La jeune femme devient esclave autant de Loup-Sans-Couronne que de l’amour qu’elle éprouve pour lui : il règne sur elle autant que sur les membres de leur peuple. Ainsi, Blanche-Biche devient l’écho de son partenaire et démontre qu’elle est prête « à sacrifier sa vie et son identité à la relation »86. Si leur couple a transcendé les obstacles qui empêchaient leur amour de voir le jour, Blanche-Biche et Loup-Sans- Couronne ont toutefois franchi une limite : celle de s’aimer au-delà de la raison. C’est la jeune femme qui en est le plus victime, car l’amour devient pour elle une perdition et une négation de soi.
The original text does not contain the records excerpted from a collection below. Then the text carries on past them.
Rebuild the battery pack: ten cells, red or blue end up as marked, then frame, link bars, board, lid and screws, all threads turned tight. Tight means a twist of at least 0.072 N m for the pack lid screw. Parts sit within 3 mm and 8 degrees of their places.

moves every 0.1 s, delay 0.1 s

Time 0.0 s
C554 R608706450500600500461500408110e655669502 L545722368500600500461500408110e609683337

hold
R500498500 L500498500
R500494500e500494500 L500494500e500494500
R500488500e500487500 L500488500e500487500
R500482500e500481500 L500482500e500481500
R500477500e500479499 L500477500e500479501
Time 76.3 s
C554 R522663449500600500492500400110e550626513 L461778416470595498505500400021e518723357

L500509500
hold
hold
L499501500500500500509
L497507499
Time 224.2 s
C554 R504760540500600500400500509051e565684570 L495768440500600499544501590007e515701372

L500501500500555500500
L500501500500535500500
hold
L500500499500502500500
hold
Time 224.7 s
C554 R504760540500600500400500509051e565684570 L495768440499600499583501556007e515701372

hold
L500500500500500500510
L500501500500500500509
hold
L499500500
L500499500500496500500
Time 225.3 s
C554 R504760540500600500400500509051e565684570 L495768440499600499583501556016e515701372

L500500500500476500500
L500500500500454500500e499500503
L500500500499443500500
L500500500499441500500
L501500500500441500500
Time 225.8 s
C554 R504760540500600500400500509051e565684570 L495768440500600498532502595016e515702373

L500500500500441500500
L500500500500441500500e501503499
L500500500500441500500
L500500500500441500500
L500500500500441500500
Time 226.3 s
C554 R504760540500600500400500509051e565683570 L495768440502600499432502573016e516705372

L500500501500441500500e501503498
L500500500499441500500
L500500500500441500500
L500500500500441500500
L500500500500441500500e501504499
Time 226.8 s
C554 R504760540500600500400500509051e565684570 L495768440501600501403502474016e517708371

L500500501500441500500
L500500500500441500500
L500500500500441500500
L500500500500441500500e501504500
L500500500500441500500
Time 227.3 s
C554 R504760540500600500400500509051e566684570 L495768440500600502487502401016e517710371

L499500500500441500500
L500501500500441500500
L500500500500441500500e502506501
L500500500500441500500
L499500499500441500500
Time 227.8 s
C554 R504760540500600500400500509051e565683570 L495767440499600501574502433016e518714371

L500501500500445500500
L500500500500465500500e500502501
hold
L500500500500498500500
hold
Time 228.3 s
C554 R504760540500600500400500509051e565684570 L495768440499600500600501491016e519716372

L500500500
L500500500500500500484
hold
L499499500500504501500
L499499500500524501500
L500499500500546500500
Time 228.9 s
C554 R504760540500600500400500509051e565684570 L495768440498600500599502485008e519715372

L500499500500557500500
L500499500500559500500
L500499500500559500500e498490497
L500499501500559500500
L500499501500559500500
Par les tribulations sentimentales de La Pie et Aigle Noir, le troisième angle proposé par Les Cœurs Fendus introduit le lecteur sensible aux romances complexes à une allégorie sentimentale. Cette lecture de mon roman ne décrit pas une utopie romanesque, mais bien une relation réaliste qui démontre les difficultés et les beautés de la vie de couple. Déchirés par des lois concrètes et des interdits tangibles punis de mort, les amants tentent de partager leur vie entre responsabilités et affection. Leur entêtement à outrepasser les édits de La Chienne mène le lecteur à travers un dédale amoureux tendu. Il est emporté par cet angle de lecture à la fois littéral et allusif, où se dessinent les tribulations amoureuses sous le couvert d’un soulèvement contre des édits injustes et des sacrifices dédiés à cette cause. Les tensions que vivent La Pie et Aigle Noir et qu’ils transmettent au lecteur par le récit sont celles d’un couple ordinaire évoluant au sein d’un contexte fantastique et allégorique.